When run with a reduce phase, as opposed to as a mapper-only job, the indexer creates an offline index on HDFS in the output directory specified by the --output-dir parameter. If the --go-live parameter is specified, Solr merges the resulting offline index into the live running service. Thus, the Solr service must have read access to the contents of the output directory in order to complete the --go-live step. If --overwrite-output-dir is specified, the indexer deletes and recreates any existing output directory; in an environment with restrictive permissions, such as one with an HDFS umask of 077, the Solr user may not be able to read the contents of the newly created directory. To address this issue, the indexer automatically applies the HDFS ACLs to enable Solr to read the output directory contents. These ACLs are only applied if HDFS ACLs are enabled on the HDFS NameNode. For more information, see HDFS Extended ACLs.

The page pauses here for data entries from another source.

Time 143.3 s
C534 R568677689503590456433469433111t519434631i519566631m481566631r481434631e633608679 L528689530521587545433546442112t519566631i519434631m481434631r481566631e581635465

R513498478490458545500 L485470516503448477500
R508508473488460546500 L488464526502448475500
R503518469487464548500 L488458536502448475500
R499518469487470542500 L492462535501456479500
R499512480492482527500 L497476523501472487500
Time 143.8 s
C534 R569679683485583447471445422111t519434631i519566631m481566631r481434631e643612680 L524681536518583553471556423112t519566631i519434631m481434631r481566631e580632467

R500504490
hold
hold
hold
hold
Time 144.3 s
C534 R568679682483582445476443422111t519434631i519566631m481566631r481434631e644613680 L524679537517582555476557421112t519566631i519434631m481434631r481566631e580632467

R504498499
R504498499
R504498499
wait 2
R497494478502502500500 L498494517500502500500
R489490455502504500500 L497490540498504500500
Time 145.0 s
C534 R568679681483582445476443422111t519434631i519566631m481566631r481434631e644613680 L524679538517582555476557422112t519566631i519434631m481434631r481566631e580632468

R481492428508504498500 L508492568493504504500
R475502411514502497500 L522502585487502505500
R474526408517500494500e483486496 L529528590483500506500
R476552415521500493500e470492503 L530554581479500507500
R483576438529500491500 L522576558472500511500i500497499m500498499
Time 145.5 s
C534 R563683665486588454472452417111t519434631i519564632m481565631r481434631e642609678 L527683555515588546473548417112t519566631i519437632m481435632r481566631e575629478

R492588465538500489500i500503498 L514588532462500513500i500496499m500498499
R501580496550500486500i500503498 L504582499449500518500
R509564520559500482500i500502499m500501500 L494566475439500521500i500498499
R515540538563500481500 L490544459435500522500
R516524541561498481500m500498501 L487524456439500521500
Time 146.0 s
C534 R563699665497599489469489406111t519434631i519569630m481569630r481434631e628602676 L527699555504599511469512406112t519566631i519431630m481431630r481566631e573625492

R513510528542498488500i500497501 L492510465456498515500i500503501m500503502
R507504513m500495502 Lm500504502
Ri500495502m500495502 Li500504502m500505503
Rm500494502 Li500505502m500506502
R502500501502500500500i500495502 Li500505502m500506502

The indexer only makes ACL updates to the output directory and its contents. If the output directory's parent directories do not include the run permission, the Solr service cannot access the output directory. Solr must have run permissions from standard permissions or ACLs on the parent directories of the output directory.